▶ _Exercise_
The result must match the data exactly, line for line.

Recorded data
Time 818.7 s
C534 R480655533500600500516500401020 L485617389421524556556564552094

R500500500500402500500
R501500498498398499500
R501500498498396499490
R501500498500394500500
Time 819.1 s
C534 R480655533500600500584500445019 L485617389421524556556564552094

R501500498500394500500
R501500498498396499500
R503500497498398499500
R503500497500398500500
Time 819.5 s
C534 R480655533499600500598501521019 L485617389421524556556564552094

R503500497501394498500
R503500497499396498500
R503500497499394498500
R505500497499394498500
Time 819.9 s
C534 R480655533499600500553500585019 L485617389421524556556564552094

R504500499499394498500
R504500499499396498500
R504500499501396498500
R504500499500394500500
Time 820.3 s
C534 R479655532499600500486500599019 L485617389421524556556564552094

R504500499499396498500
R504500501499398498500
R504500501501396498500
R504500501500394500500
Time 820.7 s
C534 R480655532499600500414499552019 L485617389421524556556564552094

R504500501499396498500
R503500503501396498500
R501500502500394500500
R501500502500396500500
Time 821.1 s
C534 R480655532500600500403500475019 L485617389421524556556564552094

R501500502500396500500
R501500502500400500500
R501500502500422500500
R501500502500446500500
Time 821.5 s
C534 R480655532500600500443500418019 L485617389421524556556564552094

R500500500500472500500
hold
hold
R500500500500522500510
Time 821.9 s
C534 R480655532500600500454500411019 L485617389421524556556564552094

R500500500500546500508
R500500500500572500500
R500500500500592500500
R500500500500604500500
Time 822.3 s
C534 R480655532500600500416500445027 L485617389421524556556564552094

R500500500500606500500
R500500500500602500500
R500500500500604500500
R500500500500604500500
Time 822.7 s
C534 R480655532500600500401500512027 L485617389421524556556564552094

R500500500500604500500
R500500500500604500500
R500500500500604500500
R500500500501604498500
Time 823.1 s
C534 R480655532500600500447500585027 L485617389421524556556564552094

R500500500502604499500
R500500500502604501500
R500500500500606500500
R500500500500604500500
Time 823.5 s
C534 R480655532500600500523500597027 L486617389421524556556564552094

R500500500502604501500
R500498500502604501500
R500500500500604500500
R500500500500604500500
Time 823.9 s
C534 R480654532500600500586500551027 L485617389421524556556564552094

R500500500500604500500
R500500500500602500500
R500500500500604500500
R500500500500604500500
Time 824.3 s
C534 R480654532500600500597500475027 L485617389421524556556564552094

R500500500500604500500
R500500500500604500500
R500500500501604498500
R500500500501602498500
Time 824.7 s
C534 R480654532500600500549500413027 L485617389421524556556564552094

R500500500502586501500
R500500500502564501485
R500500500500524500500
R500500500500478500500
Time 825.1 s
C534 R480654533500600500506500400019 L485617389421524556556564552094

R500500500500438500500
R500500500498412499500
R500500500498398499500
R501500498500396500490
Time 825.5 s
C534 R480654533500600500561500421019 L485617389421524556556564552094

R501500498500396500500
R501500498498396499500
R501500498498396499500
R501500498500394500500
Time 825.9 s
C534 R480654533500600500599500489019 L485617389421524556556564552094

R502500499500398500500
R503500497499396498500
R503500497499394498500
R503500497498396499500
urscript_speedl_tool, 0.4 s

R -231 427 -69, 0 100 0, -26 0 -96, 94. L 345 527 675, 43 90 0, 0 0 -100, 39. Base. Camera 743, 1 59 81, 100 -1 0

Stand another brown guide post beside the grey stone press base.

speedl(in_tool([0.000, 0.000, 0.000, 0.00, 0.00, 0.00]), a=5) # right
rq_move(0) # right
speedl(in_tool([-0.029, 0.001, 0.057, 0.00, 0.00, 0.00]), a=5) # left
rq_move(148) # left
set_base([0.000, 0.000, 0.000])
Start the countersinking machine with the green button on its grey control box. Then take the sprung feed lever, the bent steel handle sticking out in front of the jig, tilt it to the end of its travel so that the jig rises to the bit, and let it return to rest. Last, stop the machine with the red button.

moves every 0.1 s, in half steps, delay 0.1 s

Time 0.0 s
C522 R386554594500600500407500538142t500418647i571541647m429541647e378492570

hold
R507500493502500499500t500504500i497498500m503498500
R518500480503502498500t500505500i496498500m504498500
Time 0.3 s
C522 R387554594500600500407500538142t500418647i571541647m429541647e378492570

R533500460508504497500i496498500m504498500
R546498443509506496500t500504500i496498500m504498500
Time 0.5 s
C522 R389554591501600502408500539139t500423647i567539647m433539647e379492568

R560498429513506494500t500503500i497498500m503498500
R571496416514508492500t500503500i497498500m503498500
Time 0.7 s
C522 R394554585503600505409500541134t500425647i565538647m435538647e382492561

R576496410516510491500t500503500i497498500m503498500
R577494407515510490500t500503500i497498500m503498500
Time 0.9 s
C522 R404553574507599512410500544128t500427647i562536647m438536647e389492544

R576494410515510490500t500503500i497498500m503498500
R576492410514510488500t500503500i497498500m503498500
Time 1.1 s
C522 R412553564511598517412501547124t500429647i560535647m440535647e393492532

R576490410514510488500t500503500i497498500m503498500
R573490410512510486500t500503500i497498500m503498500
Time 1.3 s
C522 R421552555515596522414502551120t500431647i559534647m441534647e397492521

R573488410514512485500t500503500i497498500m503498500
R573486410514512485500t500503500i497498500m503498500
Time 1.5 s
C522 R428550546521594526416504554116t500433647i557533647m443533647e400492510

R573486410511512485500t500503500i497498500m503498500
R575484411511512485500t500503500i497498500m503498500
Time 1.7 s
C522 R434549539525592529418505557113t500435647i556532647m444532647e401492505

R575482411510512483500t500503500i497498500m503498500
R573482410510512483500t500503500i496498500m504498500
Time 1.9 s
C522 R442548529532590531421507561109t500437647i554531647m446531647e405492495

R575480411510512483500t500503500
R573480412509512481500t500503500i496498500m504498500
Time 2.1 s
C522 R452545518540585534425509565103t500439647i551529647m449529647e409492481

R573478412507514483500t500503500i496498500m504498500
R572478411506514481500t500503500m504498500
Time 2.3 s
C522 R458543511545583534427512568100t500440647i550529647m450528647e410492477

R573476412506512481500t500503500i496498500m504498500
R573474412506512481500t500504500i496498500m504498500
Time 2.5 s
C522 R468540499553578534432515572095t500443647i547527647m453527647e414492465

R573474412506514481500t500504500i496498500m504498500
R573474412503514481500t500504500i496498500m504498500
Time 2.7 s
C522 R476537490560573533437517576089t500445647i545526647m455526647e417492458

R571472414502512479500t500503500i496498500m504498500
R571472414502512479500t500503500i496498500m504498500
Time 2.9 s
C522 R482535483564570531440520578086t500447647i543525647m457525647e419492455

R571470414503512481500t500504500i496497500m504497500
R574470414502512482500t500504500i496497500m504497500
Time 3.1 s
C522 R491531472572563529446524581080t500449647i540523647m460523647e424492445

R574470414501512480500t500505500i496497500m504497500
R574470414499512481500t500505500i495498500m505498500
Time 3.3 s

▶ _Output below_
Time 818.7 s
C534 R480655533500600500516500401020 L485617389421524556556564552094

R500500500500402500500
R501500498498398499500
R501500498498396499490
R501500498500394500500
Time 819.1 s
C534 R480655533500600500584500445019 L485617389421524556556564552094

R501500498500394500500
R501500498498396499500
R503500497498398499500
R503500497500398500500
Time 819.5 s
C534 R480655533499600500598501521019 L485617389421524556556564552094

R503500497501394498500
R503500497499396498500
R503500497499394498500
R505500497499394498500
Time 819.9 s
C534 R480655533499600500553500585019 L485617389421524556556564552094

R504500499499394498500
R504500499499396498500
R504500499501396498500
R504500499500394500500
Time 820.3 s
C534 R479655532499600500486500599019 L485617389421524556556564552094

R504500499499396498500
R504500501499398498500
R504500501501396498500
R504500501500394500500
Time 820.7 s
C534 R480655532499600500414499552019 L485617389421524556556564552094

R504500501499396498500
R503500503501396498500
R501500502500394500500
R501500502500396500500
Time 821.1 s
C534 R480655532500600500403500475019 L485617389421524556556564552094

R501500502500396500500
R501500502500400500500
R501500502500422500500
R501500502500446500500
Time 821.5 s
C534 R480655532500600500443500418019 L485617389421524556556564552094

R500500500500472500500
hold
hold
R500500500500522500510
Time 821.9 s
C534 R480655532500600500454500411019 L485617389421524556556564552094

R500500500500546500508
R500500500500572500500
R500500500500592500500
R500500500500604500500
Time 822.3 s
C534 R480655532500600500416500445027 L485617389421524556556564552094

R500500500500606500500
R500500500500602500500
R500500500500604500500
R500500500500604500500
Time 822.7 s
C534 R480655532500600500401500512027 L485617389421524556556564552094

R500500500500604500500
R500500500500604500500
R500500500500604500500
R500500500501604498500
Time 823.1 s
C534 R480655532500600500447500585027 L485617389421524556556564552094

R500500500502604499500
R500500500502604501500
R500500500500606500500
R500500500500604500500
Time 823.5 s
C534 R480655532500600500523500597027 L486617389421524556556564552094

R500500500502604501500
R500498500502604501500
R500500500500604500500
R500500500500604500500
Time 823.9 s
C534 R480654532500600500586500551027 L485617389421524556556564552094

R500500500500604500500
R500500500500602500500
R500500500500604500500
R500500500500604500500
Time 824.3 s
C534 R480654532500600500597500475027 L485617389421524556556564552094

R500500500500604500500
R500500500500604500500
R500500500501604498500
R500500500501602498500
Time 824.7 s
C534 R480654532500600500549500413027 L485617389421524556556564552094

R500500500502586501500
R500500500502564501485
R500500500500524500500
R500500500500478500500
Time 825.1 s
C534 R480654533500600500506500400019 L485617389421524556556564552094

R500500500500438500500
R500500500498412499500
R500500500498398499500
R501500498500396500490
Time 825.5 s
C534 R480654533500600500561500421019 L485617389421524556556564552094

R501500498500396500500
R501500498498396499500
R501500498498396499500
R501500498500394500500
Time 825.9 s
C534 R480654533500600500599500489019 L485617389421524556556564552094

R502500499500398500500
R503500497499396498500
R503500497499394498500
R503500497498396499500
urscript_speedl_tool, 0.4 s

R -231 427 -69, 0 100 0, -26 0 -96, 94. L 345 527 675, 43 90 0, 0 0 -100, 39. Base. Camera 743, 1 59 81, 100 -1 0

Stand another brown guide post beside the grey stone press base.

speedl(in_tool([0.000, 0.000, 0.000, 0.00, 0.00, 0.00]), a=5) # right
rq_move(0) # right
speedl(in_tool([-0.029, 0.001, 0.057, 0.00, 0.00, 0.00]), a=5) # left
rq_move(148) # left
set_base([0.000, 0.000, 0.000])
Start the countersinking machine with the green button on its grey control box. Then take the sprung feed lever, the bent steel handle sticking out in front of the jig, tilt it to the end of its travel so that the jig rises to the bit, and let it return to rest. Last, stop the machine with the red button.

moves every 0.1 s, in half steps, delay 0.1 s

Time 0.0 s
C522 R386554594500600500407500538142t500418647i571541647m429541647e378492570

hold
R507500493502500499500t500504500i497498500m503498500
R518500480503502498500t500505500i496498500m504498500
Time 0.3 s
C522 R387554594500600500407500538142t500418647i571541647m429541647e378492570

R533500460508504497500i496498500m504498500
R546498443509506496500t500504500i496498500m504498500
Time 0.5 s
C522 R389554591501600502408500539139t500423647i567539647m433539647e379492568

R560498429513506494500t500503500i497498500m503498500
R571496416514508492500t500503500i497498500m503498500
Time 0.7 s
C522 R394554585503600505409500541134t500425647i565538647m435538647e382492561

R576496410516510491500t500503500i497498500m503498500
R577494407515510490500t500503500i497498500m503498500
Time 0.9 s
C522 R404553574507599512410500544128t500427647i562536647m438536647e389492544

R576494410515510490500t500503500i497498500m503498500
R576492410514510488500t500503500i497498500m503498500
Time 1.1 s
C522 R412553564511598517412501547124t500429647i560535647m440535647e393492532

R576490410514510488500t500503500i497498500m503498500
R573490410512510486500t500503500i497498500m503498500
Time 1.3 s
C522 R421552555515596522414502551120t500431647i559534647m441534647e397492521

R573488410514512485500t500503500i497498500m503498500
R573486410514512485500t500503500i497498500m503498500
Time 1.5 s
C522 R428550546521594526416504554116t500433647i557533647m443533647e400492510

R573486410511512485500t500503500i497498500m503498500
R575484411511512485500t500503500i497498500m503498500
Time 1.7 s
C522 R434549539525592529418505557113t500435647i556532647m444532647e401492505

R575482411510512483500t500503500i497498500m503498500
R573482410510512483500t500503500i496498500m504498500
Time 1.9 s
C522 R442548529532590531421507561109t500437647i554531647m446531647e405492495

R575480411510512483500t500503500
R573480412509512481500t500503500i496498500m504498500
Time 2.1 s
C522 R452545518540585534425509565103t500439647i551529647m449529647e409492481

R573478412507514483500t500503500i496498500m504498500
R572478411506514481500t500503500m504498500
Time 2.3 s
C522 R458543511545583534427512568100t500440647i550529647m450528647e410492477

R573476412506512481500t500503500i496498500m504498500
R573474412506512481500t500504500i496498500m504498500
Time 2.5 s
C522 R468540499553578534432515572095t500443647i547527647m453527647e414492465

R573474412506514481500t500504500i496498500m504498500
R573474412503514481500t500504500i496498500m504498500
Time 2.7 s
C522 R476537490560573533437517576089t500445647i545526647m455526647e417492458

R571472414502512479500t500503500i496498500m504498500
R571472414502512479500t500503500i496498500m504498500
Time 2.9 s
C522 R482535483564570531440520578086t500447647i543525647m457525647e419492455

R571470414503512481500t500504500i496497500m504497500
R574470414502512482500t500504500i496497500m504497500
Time 3.1 s
C522 R491531472572563529446524581080t500449647i540523647m460523647e424492445

R574470414501512480500t500505500i496497500m504497500
R574470414499512481500t500505500i495498500m505498500
Time 3.3 s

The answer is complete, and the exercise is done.